La víspera de su entrada en Toulouse se alojaron en uno de los palacios del Conde de Peyrac, un castillo de piedra clara de estilo Renacimiento. Angélica disfrutó de la comodidad de uno de los baños, que tenía piscina revestida de mosaicos. Margarita la servía solícita. Temía que el polvo y el calor del camino hubieran oscurecido aún más el color del rostro de su señora, cuyo cálido tono mate desaprobaba en silencio. Margarita la ungió con ungüentos diversos y, después de hacerla tender sobre una camilla, le dio masajes con energía y la depiló por completo. Angélica no se sintió sorprendida de aquella costumbre, que antaño, en los tiempos en que había baños romanos en todas las ciudades, era de práctica usual hasta entre la gente del pueblo. Ahora, sólo las jóvenes de la alta sociedad se sometían a ella. Era de muy mal tono que una gran dama conservase en el cuerpo pelos superfluos.
Pero mientras su doncella se preocupaba tanto por lograr que tuviese un cuerpo perfecto, Angélica no podía menos de sentir una especie de horror. «No me tocará —se repetía—. Antes me tiraré por la ventana.» Pero nada podía detener ya la carrera loca, el torbellino que la arrastraba.
A la mañana siguiente, enferma de miedo, subió por última vez a la carroza que en pocas horas había de llevarla a Toulouse. El marqués de Andijos se sentó a su lado. Estaba contentísimo, canturreaba, charlaba.

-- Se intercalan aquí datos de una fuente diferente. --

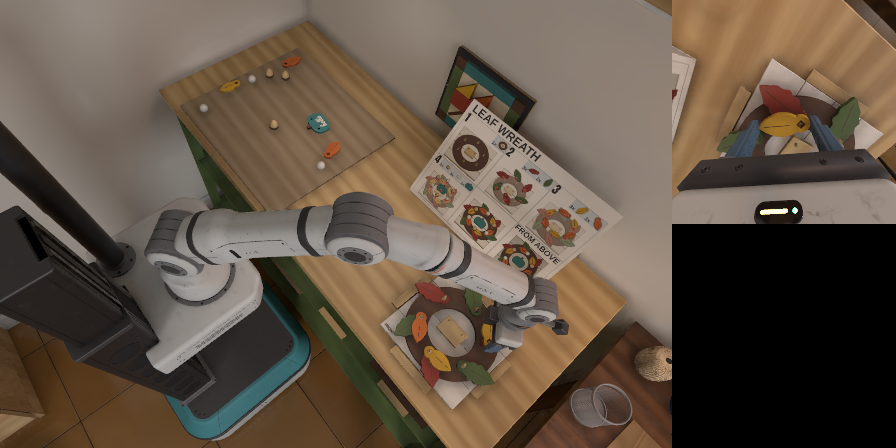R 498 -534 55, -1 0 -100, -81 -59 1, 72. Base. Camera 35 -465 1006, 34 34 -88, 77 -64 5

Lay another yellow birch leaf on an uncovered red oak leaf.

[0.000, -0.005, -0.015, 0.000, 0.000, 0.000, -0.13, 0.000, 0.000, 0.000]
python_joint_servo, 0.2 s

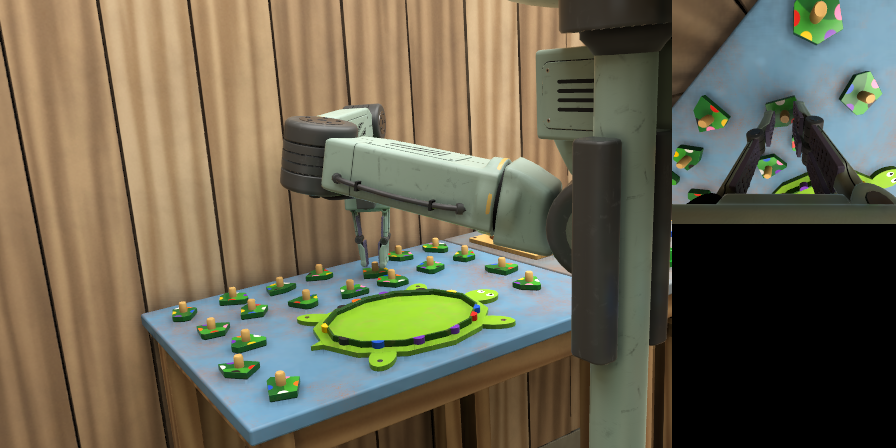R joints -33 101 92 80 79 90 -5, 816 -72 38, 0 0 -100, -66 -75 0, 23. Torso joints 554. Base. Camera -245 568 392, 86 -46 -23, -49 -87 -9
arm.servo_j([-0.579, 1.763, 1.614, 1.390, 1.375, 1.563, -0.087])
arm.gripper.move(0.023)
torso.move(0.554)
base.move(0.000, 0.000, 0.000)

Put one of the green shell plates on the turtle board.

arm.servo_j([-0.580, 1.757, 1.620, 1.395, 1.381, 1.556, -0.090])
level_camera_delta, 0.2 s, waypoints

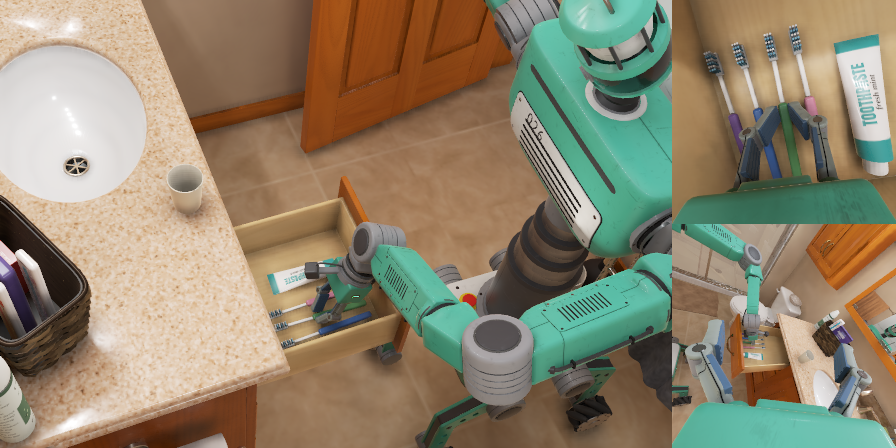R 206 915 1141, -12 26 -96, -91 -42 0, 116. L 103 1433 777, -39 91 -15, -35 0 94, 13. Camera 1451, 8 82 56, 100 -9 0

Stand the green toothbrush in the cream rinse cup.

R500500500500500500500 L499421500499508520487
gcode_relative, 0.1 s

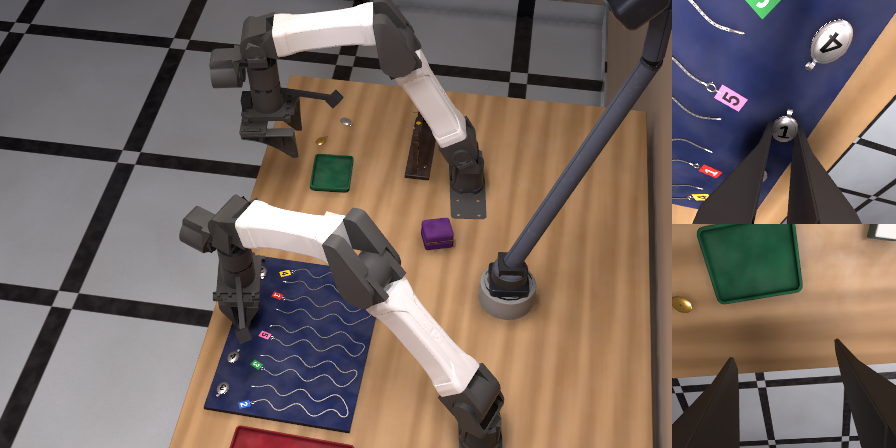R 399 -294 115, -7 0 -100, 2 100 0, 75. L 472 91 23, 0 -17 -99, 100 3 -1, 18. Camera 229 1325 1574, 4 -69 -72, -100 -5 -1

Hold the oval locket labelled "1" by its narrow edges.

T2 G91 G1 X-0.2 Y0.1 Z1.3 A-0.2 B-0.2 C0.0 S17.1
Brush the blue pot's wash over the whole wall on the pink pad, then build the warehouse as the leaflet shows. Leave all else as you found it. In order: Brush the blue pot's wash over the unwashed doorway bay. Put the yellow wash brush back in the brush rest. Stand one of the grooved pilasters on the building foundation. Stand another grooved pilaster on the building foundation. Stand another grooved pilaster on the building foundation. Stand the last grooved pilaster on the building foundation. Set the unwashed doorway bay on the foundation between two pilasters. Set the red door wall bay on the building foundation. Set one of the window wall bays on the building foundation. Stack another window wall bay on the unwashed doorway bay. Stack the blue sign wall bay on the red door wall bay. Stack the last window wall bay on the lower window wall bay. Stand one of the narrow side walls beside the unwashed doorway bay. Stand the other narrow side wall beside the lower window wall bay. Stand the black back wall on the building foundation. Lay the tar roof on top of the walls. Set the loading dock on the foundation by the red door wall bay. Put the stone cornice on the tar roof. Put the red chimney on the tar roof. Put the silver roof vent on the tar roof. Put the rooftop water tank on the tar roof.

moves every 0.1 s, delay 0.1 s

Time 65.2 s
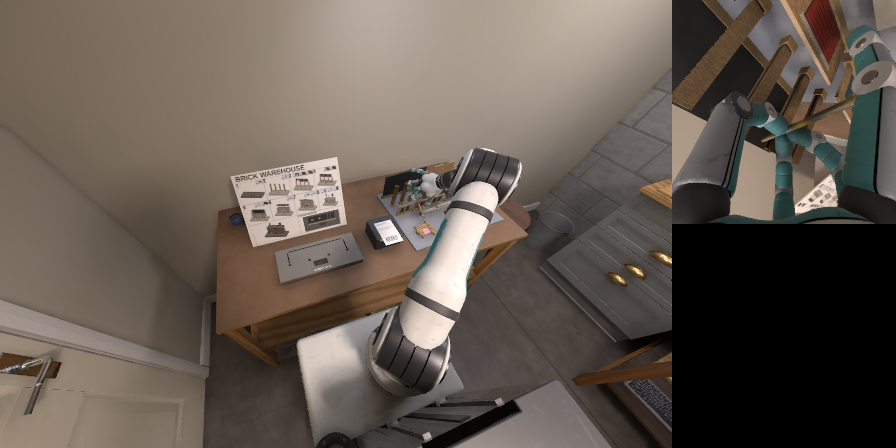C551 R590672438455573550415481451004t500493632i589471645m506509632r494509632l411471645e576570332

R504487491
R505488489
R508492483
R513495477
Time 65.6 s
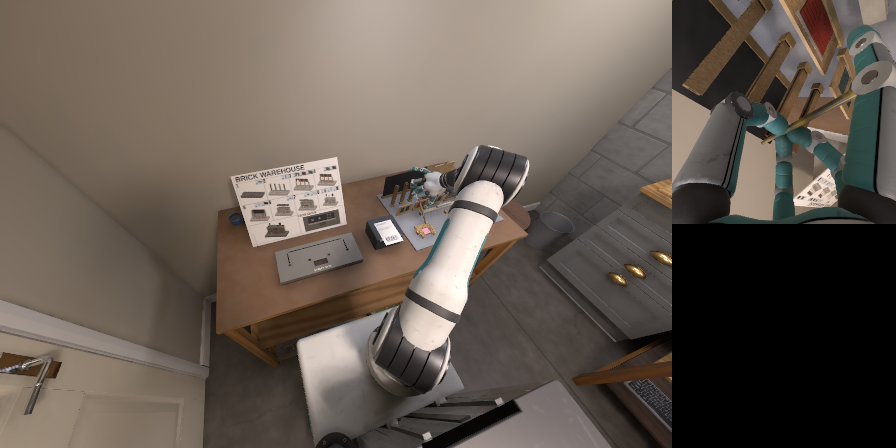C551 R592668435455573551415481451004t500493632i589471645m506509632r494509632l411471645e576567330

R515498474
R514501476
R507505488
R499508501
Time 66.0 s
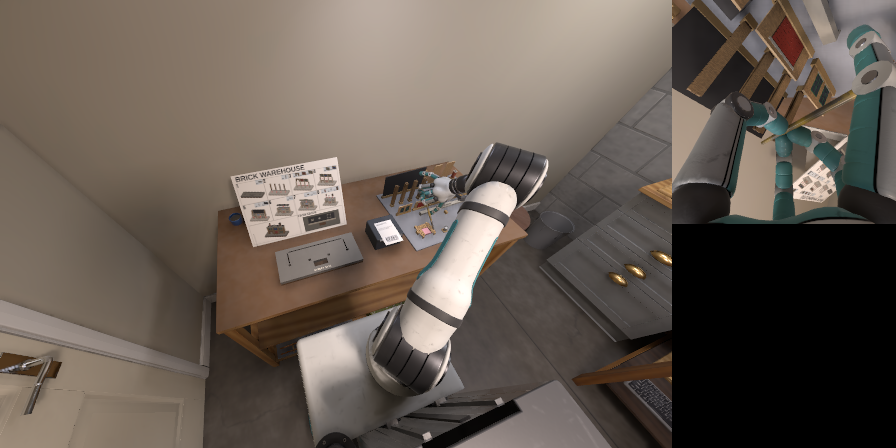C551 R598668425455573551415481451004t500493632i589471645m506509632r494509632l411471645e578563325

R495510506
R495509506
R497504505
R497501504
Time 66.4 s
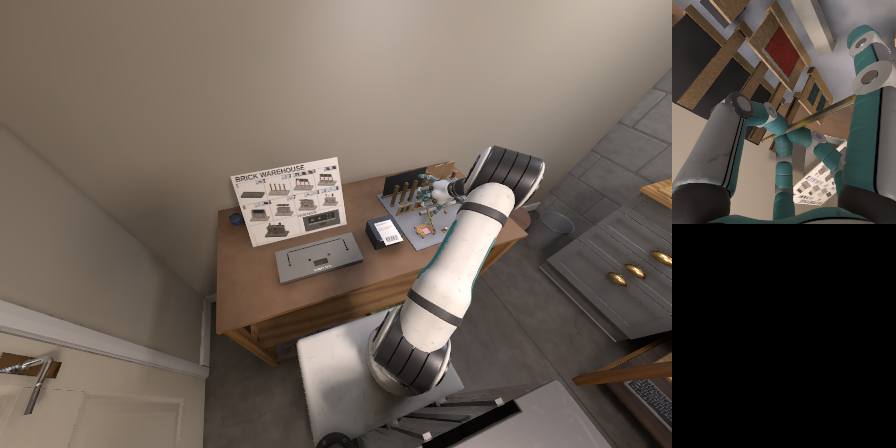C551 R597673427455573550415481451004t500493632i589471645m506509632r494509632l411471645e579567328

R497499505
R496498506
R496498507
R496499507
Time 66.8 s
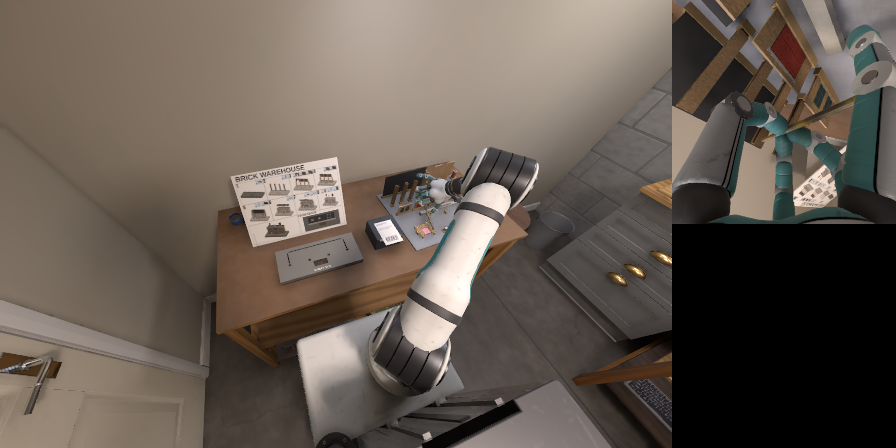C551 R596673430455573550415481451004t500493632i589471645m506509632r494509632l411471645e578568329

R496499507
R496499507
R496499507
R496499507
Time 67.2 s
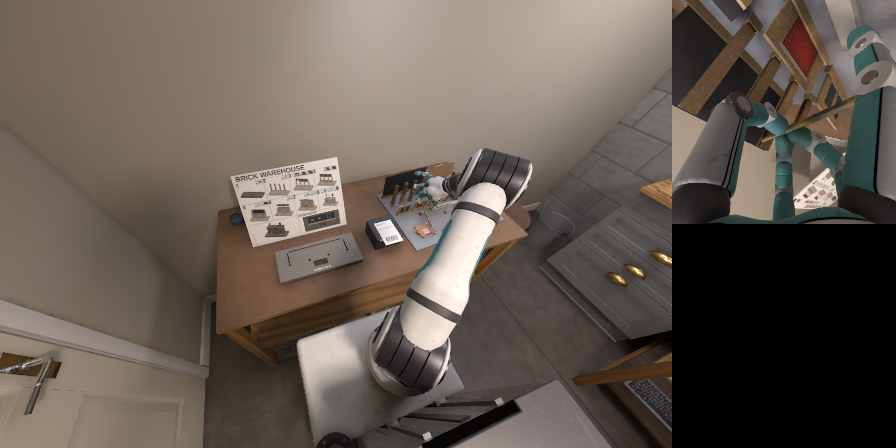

Pero ella no le oía. Desde hacía algunos minutos se había dado cuenta de que el postillón amenguaba el paso de los caballos. A cierta distancia del coche, multitud de gente de pie y de a caballo impedía el paso. Cuando la carroza se detuvo se oyeron mejor cantos y gritos al ritmo de tamboriles.
—¡Por San Severino! —exclamó el marqués dando un salto—. Creo que vuestro esposo sale a nuestro encuentro.
—¡Ya!
Angélica notó que se había puesto pálida. Los pajes abrieron las portezuelas. Tuvo que bajar del coche, a la arena de la carretera, bajo un sol implacable. El cielo estaba azul oscuro. Un hálito quemante se alzaba de los campos de maíz a ambos lados del camino. Una comparsa abigarrada le salió al encuentro. Vestidos con trajes extraños a grandes rombos rojos y verdes, una nube de niños saltaba haciendo cabriolas inverosímiles, para venir a estrellarse a los pies de los caballos, cuyos jinetes, también con libreas extravagantes de raso rosa, iban tocados con plumas blancas.
—¡Los príncipes del amor! ¡Los cómicos de Italia! —exclamó gozoso el marqués abriendo los brazos en un ademán de entusiasmo peligroso para quienes le rodeaban—. ¡Ah, Toulouse, Toulouse, Toulouse!
La multitud abrió paso. Una gran silueta desequilibrada y bamboleante apareció vestida de púrpura y apoyándose en un bastón de ébano. A medida que el tal personaje se adelantaba cojeando podía distinguirse, bajo una amplia peluca negra, un rostro tan poco agradable de mirar como el conjunto de su figura. Dos profundas cicatrices le cruzaban la sien y la mejilla izquierda y le cerraban a medias el párpado. Tenía los labios gruesos y estaba enteramente afeitado, lo cual era contrario a la moda y añadía algo insólito al aspecto del curioso espantajo.